子宮内膜ポリープの手術後、妊娠しやすくなるの?
子宮内膜ポリープを手術で取り除くことで、不正出血や子宮への精子輸送障害、着床障害が改善され、妊娠しやすくなるという研究結果がいくつか出ています。
たとえば、2000年代に行われた不妊の女性を対象とした研究で、子宮内膜ポリープを切除した方が、切除していないケースよりも有意に妊娠率が高かった、という結果が出ています(※1,2)。
また、別の研究では、不妊女性が子宮内膜ポリープ除去の手術後に妊娠した確率は50~80%弱という報告もあります(※1)。

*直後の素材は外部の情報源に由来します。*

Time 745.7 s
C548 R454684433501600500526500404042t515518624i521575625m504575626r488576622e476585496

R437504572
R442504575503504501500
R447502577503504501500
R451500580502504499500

ポリープを取り除いたからといって、絶対に妊娠できるというわけではありませんが、子供を授かりたいと考えている場合は、摘出手術について医師に相談してみましょう。
子宮内膜ポリープを検査するタイミングは?
子宮内膜ポリープは自覚症状がないため、どのタイミングで検査を受けたらいいのか、いつ病院に行けばいいのか気になりますよね。まず一つには、不妊期間が長いときに、婦人科や不妊外来で相談してみて、不妊検査の一環で子宮内の状態を検査してもらうと良いでしょう。
また、1~2年に一度、子宮体がんや子宮頸がんの検査を受けることをおすすめします。たとえ自覚症状がなくても、定期的に自分の体の状態をチェックしておくのは、とても大切なことです。また、生理不順や不正出血など、気になることがあれば検査のときに医師に聞いてみましょう。
子宮内膜ポリープの治療で、妊娠率が高まる可能性も
「子宮内膜ポリープ」の診断を受けると、「もしかして妊娠できないのではないか」と不安になる人もいると思います。しかし、摘出手術後に赤ちゃんを授かったケースも多く報告されているので、前向きな気持ちで治療に取り組みましょう。
また、長年不妊に悩んでいる女性の場合、もしかすると子宮内膜ポリープが原因の一つである可能性もあります。まずは婦人科や不妊外来を受診し、詳しい検査を受けてみてください。